Bittet man die meisten Gründer, laut zu erklären, was ihre besten Kunden tatsächlich von einem durchschnittlichen unterscheidet, oder wo ihre echte Preisuntergrenze liegt und warum, folgt meistens erst mal eine Pause. Nicht weil sie es nicht wissen. Sondern weil sie nie dazu gebracht wurden, es klar auszusprechen, an einem Stück, in einer Form, die auch erhalten bleibt.
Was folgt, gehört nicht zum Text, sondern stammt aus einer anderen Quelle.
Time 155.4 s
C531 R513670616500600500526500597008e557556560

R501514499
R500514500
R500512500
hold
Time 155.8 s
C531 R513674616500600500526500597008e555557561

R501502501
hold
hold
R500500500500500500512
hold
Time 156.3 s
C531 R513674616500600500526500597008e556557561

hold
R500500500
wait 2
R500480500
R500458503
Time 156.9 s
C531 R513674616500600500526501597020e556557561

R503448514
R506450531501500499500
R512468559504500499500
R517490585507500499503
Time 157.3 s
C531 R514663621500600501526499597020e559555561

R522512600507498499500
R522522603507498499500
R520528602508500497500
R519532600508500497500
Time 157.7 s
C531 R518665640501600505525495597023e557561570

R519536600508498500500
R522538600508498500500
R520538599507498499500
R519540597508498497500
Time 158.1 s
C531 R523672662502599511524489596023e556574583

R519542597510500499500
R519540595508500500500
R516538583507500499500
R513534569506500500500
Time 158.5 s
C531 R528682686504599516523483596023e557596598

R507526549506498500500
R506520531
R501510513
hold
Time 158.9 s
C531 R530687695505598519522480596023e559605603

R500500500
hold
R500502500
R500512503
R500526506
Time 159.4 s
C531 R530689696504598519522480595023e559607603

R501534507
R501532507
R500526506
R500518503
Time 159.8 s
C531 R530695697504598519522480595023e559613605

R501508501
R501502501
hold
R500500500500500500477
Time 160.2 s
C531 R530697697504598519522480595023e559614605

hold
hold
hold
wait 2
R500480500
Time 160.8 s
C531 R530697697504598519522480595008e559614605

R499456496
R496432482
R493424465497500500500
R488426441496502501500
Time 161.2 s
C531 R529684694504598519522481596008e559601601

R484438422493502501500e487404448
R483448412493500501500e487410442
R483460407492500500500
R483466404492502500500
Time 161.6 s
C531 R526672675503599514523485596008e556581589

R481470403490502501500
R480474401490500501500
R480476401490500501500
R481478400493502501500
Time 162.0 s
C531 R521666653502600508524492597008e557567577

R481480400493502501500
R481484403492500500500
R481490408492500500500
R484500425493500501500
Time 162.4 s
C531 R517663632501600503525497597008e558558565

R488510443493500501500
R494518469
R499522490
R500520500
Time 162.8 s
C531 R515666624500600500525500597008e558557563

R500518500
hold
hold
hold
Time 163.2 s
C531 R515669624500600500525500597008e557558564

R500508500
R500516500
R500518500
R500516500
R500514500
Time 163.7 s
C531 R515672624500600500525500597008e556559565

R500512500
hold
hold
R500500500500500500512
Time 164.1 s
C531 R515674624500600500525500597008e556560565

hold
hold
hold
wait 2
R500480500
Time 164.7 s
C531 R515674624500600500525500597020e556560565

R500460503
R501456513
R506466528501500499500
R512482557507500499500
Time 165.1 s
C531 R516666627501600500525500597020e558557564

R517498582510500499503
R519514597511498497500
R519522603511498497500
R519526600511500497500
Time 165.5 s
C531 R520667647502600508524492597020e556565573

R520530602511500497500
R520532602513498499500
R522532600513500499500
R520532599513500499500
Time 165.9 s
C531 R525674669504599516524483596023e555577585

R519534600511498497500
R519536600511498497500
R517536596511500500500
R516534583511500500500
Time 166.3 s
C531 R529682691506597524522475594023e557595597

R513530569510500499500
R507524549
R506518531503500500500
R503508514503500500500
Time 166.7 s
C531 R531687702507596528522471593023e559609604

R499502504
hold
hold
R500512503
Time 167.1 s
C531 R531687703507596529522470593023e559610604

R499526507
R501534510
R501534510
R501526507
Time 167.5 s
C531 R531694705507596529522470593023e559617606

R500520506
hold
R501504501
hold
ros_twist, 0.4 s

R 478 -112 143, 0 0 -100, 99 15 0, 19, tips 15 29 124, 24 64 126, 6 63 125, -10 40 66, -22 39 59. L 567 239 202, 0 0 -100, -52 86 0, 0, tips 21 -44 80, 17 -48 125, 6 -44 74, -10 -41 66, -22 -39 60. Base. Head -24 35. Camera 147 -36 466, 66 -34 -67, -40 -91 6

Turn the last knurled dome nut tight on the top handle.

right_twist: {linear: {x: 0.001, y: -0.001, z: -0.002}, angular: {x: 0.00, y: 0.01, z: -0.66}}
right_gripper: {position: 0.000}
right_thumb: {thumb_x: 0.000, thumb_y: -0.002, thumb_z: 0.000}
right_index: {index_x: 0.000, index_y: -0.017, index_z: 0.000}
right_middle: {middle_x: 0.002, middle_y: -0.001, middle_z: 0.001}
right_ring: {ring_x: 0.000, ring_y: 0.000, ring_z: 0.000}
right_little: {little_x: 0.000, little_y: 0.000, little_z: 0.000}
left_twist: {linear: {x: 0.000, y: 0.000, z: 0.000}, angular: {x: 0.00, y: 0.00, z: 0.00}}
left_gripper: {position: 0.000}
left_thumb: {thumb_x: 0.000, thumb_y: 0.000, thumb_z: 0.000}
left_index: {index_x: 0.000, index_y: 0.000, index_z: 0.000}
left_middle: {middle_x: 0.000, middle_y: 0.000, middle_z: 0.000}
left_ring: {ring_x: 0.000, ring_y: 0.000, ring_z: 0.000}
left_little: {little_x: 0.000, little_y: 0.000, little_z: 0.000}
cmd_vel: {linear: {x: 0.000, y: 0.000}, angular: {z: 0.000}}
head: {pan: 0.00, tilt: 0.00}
Genau das ist die ganze Idee eines monatlichen Alignments: ein kurzes, strukturiertes Ritual, das die Fragen stellt, die sonst niemand stellt, und die Antworten dauerhaft festhält.
Die eigentlichen Fragen
Ein monatliches Alignment ist kein freies Strategiemeeting. Es ist ein kleiner, präziser Satz an Fragen: Was macht Ihre besten Kunden wirklich anders als die übrigen? Wo liegt Ihre Preisphilosophie tatsächlich, und warum? Was müsste jemand aus Ihrem Team wissen, um eine gute Entscheidung zu treffen, wenn Sie eine Woche lang nicht erreichbar wären? Welches Muster ist Ihnen im letzten Monat aufgefallen, das Sie noch niemandem erzählt haben?
Konkrete Fragen liefern schneller konkrete Antworten als offene. „Wie sieht Ihre Strategie aus“ erzeugt eine Pause. „Was unterscheidet Kunde X von Kunde Y“ liefert die Antwort in einem Satz, weil der Gründer sie längst kennt. Er wurde nur noch nie direkt danach gefragt.
Warum das erste Mal etwas länger dauert
Das erste monatliche Alignment eines neuen Unternehmens dauert länger als die eingespielte Version. Es gibt noch keinen bestehenden Datensatz, auf dem man aufbauen kann, also wird jede Frage komplett von null beantwortet: Preisphilosophie, Kundenmuster, Teamprinzipien, alles zum ersten Mal, schriftlich. Immer noch zehn bis zwanzig Minuten, nicht Stunden, nur am oberen Ende dieser Spanne.
Das ist zu erwarten und keine verschwendete Zeit. Es ist das Fundament, auf dem der Rest des Systems sich unmittelbar danach gründet.
Warum Monat vier siebzehn Minuten dauert
Ab dem dritten oder vierten Zyklus ist das meiste, was bestätigt wird, bereits vertraut. Die Preisphilosophie von vor zwei Monaten gilt größtenteils noch, mit einer Anpassung. Das Kundenmuster vom letzten Monat hat sich entweder wiederholt oder nicht. Die Sitzung wird zu einem Abgleich mit einem bestehenden Datensatz statt zu einer Übung mit leerem Blatt, und die Zeit sinkt entsprechend. Siebzehn Minuten sind eine reale, beobachtete Zahl von einem Unternehmen in dieser Phase, keine Marketingschätzung.
Was mit den Antworten tatsächlich passiert
Das ist der Teil, der das Ritual überhaupt lohnenswert macht: Die Antworten bleiben nicht in einer Besprechungsnotiz liegen, die niemand mehr öffnet. Sie werden Teil des dauerhaften, strukturierten Gedächtnisses des Unternehmens, und jede zukünftige KI-Antwort im System stützt sich darauf. Fragt man im ersten Monat „was sollten wir für ein Projekt wie dieses berechnen“, bekommt man etwas Generisches. Stellt man dieselbe Frage nach ein paar Zyklen des monatlichen Alignments, bezieht sich die Antwort auf die tatsächlich dokumentierte Preisphilosophie, das tatsächliche Kundenmuster, die tatsächliche Teambeobachtung von vor drei Wochen, weil das jetzt reale, schriftliche, dauerhafte Fakten sind, auf die das System zurückgreifen kann.
Das Ritual ist absichtlich kurz. Der Wert liegt nicht in den zwanzig Minuten. Er liegt in allem, was danach konkret werden darf, bei jeder Frage, die von da an gestellt wird, statt für immer generisch zu bleiben, weil nie jemand die echte Antwort aufgeschrieben hat.